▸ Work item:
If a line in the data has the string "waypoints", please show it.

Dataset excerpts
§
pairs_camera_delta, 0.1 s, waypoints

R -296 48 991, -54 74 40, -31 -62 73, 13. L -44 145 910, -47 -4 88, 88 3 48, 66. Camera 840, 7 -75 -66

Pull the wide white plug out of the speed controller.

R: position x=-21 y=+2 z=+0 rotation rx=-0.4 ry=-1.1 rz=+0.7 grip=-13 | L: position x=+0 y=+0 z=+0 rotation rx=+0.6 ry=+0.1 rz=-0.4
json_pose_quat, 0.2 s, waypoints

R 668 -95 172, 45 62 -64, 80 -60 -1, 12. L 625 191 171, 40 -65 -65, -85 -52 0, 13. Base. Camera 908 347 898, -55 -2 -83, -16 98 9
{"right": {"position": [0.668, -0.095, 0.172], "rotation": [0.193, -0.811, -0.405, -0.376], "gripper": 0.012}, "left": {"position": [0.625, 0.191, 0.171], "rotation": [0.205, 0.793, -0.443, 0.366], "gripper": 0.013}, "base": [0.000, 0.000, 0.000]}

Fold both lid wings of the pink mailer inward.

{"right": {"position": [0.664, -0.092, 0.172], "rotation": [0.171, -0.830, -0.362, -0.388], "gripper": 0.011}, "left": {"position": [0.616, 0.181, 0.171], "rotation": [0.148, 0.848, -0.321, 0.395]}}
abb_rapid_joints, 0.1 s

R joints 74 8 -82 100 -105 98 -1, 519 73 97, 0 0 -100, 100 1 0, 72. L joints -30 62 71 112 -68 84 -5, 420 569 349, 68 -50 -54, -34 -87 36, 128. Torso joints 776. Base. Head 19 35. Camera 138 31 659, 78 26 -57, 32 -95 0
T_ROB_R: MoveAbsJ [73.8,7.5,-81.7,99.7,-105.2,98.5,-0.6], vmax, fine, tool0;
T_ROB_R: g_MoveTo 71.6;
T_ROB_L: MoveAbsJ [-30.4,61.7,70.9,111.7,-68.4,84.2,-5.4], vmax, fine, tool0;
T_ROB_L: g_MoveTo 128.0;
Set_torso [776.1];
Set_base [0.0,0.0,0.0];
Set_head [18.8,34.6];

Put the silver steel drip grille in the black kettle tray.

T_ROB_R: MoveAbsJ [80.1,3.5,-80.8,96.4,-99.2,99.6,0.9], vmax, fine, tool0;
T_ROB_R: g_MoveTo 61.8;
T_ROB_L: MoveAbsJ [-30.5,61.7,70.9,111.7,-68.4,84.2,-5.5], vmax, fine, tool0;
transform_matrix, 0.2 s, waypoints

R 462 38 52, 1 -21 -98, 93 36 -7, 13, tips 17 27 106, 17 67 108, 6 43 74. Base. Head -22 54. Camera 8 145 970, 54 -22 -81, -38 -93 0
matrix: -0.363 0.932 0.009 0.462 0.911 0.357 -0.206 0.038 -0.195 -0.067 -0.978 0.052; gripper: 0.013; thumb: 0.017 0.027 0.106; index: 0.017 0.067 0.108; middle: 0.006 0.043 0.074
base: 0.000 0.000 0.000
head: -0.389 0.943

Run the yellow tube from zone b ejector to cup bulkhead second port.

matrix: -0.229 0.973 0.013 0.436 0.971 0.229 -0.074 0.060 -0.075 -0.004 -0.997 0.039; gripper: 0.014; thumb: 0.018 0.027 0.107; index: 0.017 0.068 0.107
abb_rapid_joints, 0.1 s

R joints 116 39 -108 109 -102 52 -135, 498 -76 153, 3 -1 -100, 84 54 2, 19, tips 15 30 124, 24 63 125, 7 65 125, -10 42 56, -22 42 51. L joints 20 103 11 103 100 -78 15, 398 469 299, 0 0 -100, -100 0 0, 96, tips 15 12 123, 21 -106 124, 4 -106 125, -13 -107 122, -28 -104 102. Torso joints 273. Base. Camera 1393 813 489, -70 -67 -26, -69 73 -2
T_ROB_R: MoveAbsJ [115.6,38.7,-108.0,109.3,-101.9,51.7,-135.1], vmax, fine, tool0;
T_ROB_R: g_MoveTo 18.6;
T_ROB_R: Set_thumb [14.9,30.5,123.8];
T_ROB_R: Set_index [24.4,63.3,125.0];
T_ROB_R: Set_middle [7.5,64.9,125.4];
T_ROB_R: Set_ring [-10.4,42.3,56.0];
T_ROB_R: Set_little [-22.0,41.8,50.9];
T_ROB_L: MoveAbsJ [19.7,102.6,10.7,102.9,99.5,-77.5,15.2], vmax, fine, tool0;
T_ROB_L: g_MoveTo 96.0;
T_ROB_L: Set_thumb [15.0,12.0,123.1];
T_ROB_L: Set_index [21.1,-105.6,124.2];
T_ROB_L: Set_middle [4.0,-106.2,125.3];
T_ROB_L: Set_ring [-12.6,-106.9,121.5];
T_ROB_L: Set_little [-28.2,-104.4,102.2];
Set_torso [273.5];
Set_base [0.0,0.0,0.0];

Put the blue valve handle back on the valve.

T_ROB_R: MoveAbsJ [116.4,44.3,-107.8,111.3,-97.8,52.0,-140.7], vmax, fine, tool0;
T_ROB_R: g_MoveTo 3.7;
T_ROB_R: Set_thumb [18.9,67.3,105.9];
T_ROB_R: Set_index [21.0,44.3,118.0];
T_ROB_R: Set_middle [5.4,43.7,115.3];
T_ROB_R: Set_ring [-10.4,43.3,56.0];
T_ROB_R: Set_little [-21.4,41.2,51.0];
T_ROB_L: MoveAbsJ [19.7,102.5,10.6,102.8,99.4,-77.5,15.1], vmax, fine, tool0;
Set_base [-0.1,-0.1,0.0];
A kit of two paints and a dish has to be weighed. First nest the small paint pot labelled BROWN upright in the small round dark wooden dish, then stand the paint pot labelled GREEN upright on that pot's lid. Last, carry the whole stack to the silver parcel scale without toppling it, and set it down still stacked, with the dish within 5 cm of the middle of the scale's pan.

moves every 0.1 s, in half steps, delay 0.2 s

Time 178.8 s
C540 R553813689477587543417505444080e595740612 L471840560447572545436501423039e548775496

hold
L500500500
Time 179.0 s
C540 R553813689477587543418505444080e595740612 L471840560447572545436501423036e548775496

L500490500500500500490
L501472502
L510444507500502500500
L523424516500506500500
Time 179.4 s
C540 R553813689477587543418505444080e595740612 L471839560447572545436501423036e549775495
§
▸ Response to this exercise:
pairs_camera_delta, 0.1 s, waypoints
json_pose_quat, 0.2 s, waypoints
transform_matrix, 0.2 s, waypoints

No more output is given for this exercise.